Against the tide

THACHOM POYIL RAJEEVANhopes Yeti will be able to accommodate writers who are different and poets who are not welcome in mainstream publishing. Excerpts from an e-mail interview.

(Published in The Hindu Literary Review on October 6, 2002.)

Can you give us the background on Yeti?

IT all began two years back with some of my friends working in West Asia and the United States asking me to associate with them in launching a new Malayalam publishing house. I thought there’s no meaning in setting up yet another label in Malayalam publishing, because there is at least one publisher in each township in Kerala. But, so far there hasn’t been any worthwhile initiative in English publishing.

The English publishing industry gives scant regard to translations from the
“regional languages”. Another consideration was the big publishers’ functionally innate disinclination to take “risks” with new writers who don’t conform to existing “success formulae”. I was also desperately in search of a publisher for a translation of my own poems into English. Some said they had taken a policy decision not to publish more than one poetry book a year. “It is already fixed up till 2004.” Some said they don’t publish poetry at all.

Isn’t shameful that a country like India, with one of the world’s oldest poetic traditions, hasn’t got a single publisher for poetry? It seems like there’s an undeclared “ban” on poetry. These experiences made me think of starting a new publishing house with a view to giving prominence to poetry, translations and new writings.
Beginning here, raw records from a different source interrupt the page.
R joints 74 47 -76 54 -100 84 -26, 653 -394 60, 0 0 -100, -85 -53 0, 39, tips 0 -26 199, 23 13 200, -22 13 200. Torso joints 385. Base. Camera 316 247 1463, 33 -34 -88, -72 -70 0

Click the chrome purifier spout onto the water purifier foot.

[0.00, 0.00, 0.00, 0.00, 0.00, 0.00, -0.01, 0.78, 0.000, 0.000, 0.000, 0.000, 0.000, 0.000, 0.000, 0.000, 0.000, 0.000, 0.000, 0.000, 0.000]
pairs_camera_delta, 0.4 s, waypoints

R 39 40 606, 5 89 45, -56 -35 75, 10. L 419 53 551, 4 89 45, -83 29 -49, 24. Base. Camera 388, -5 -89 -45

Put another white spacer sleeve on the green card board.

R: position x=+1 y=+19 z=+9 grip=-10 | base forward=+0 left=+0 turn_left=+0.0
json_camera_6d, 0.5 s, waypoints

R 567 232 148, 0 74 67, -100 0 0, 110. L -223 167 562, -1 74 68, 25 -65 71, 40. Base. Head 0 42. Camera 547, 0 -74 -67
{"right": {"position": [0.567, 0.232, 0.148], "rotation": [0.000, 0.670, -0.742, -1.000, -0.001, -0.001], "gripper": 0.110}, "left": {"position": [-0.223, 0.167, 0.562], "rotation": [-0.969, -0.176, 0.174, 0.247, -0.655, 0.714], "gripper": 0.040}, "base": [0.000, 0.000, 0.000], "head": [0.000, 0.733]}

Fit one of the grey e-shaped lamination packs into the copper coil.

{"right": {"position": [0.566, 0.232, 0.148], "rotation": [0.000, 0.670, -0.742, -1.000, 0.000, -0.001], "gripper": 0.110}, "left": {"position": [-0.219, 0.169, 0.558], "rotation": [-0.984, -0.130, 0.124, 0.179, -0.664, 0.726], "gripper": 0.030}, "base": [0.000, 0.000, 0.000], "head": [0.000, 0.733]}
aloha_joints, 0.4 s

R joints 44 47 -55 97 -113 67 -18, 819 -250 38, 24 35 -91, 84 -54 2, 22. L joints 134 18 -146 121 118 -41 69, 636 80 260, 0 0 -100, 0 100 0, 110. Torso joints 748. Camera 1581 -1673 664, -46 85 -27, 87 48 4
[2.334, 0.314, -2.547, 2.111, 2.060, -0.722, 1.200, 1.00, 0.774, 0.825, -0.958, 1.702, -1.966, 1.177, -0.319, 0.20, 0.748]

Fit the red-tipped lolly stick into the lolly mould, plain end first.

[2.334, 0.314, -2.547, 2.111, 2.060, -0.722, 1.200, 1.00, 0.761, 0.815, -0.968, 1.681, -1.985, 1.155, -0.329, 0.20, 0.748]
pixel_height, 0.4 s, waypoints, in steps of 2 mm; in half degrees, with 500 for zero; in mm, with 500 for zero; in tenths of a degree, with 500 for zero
And I convinced my friends of its importance.

Why Yeti? It is a beautiful construct of human imagination. The concept bears a symbolic relationship with culture and literature. The man/woman in a writer/artist is easily identifiable. But, the writer/artist in a man/woman always escapes our logical comprehension, leaving a work of art as his/her footprint on the vast expanse of time and space. A work of art or a book is a footprint the yeti-like writer stamps on culture as the evidence of his being at a particular point of time and space. It suggests the mythical dimension inherent in all genuine expressions of human culture and literature.

Are you open when it comes to subjects published?
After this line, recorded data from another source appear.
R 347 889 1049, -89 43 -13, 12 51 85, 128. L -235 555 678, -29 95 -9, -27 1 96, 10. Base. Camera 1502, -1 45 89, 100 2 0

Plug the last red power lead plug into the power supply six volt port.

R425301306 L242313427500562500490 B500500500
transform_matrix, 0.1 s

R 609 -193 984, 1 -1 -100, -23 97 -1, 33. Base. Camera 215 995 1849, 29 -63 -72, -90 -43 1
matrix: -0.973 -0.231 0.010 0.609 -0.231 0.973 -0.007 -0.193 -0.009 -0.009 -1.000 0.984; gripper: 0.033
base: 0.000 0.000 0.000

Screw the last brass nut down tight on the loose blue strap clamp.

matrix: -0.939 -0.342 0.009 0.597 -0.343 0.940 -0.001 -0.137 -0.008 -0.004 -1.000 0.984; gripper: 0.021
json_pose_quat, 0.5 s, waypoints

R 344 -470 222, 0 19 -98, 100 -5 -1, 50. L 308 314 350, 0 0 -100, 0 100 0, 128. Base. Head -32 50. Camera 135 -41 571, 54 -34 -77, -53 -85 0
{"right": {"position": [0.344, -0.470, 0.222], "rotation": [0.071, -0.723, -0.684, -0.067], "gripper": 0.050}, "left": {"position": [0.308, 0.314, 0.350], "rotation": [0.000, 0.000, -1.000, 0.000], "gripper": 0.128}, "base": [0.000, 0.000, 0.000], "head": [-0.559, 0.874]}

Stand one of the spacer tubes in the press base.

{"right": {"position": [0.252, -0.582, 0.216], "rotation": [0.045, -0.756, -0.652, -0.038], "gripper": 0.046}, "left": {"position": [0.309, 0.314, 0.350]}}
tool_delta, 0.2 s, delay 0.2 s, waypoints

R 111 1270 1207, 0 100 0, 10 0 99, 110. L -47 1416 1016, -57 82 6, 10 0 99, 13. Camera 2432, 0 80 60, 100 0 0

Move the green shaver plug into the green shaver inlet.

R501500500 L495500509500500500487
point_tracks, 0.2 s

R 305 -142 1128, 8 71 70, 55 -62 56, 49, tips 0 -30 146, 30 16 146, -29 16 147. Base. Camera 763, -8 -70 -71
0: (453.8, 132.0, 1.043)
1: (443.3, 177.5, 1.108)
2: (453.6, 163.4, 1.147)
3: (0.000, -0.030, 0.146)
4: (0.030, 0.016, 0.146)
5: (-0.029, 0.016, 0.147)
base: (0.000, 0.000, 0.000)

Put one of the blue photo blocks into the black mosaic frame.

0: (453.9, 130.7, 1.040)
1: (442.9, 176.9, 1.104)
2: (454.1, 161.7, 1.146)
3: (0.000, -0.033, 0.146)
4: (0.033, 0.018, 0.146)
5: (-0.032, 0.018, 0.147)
Initially, Yeti’s main focus will be on creative writing, both English and translations from the Indian languages. Anything that is creative with a bearing on our life circumstances is acceptable. We don’t have any genre, author or nationality discrimination. But we’re determined not to publish purely academic work or pulp.

Do you have a panel of experts that evaluates manuscripts?

We have a panel of writers, editors and scholars such as Alan Alfred Walker, Anita Nair, Noah Hoffenberg, K. Satchidanadan, Prema Jayakumar, K.M. Sheriff, Richard Laskowski, C.S. Venkiteswaran and Alan Finlay to advise us on the manuscripts. Now, Dom Moraes, Suresh Kohli and Anna Sujatha Mathai have offered their support.

Most big publishing houses in India and abroad are shunning poetry. What does it say for values in the publishing industry today?

Publishing poetry may not be as lucrative as publishing fiction or biographies. The situation was not very different in Malayalam till recently. But new poets turned the tide through small publishing. Since 1980, it has been the small publishers who bring out almost all the new poets’ first collection in Malayalam. As some of them became economically successful, the big houses have begun to show some interest in poetry.

Publishing, I think, is unlike other businesses, for it has a cultural dimension too. Poetry may not sell in millions, but, properly published — this we can say from our experience — it won’t bring you a loss either. I don’t say that big publishers should indiscriminately publish poetry. But, to shun a genre absolutely for profit motive is a cultural crime.

Does being located in a city like Kozhikode have any disadvantages? Or does it make you more aware of authors and issues that are not seen by mainstream publishers?

We don’t feel any inconvenience in functioning from a town like Kozhikode. Rather, locating ourselves in a lesser-known place on the Indian English publishing map helps us widen our reach in terms of authors and readers and interact with people for whom a book is not a showcase curio.

A personal question. Do you think that poetry is still valid as a form of personal expression? Many poets I know have switched to theory…

Theory will never be a substitute for poetry, for the former is essentially an intellectual activity and the other stems from life’s entirety. But I feel that theoretical innovations always help poets comprehend the changing realities without losing their elemental complexities and also refine and make exact their language and expression to resonate with them. But it’s in poetry that words manifest their historical associations and shades of meaning and experience. Poetry has a role and function which cannot be fulfilled by theory.

Have you been able to keep to your schedule of a book a month?

Yes. We published three books in June. And will publish three more next month, which include, The Trial Of the Mahatma, Prema Jayakumar’s translation of Madampu Kunhukuttan’s Malayalam novel and Marginalised Voices, a collection of Malayalam women short stories, translated and edited by K.M. Sheriff. We’ve also scheduled South Indian Women Poetry and the  Modern Arab Women Stories for March 2003.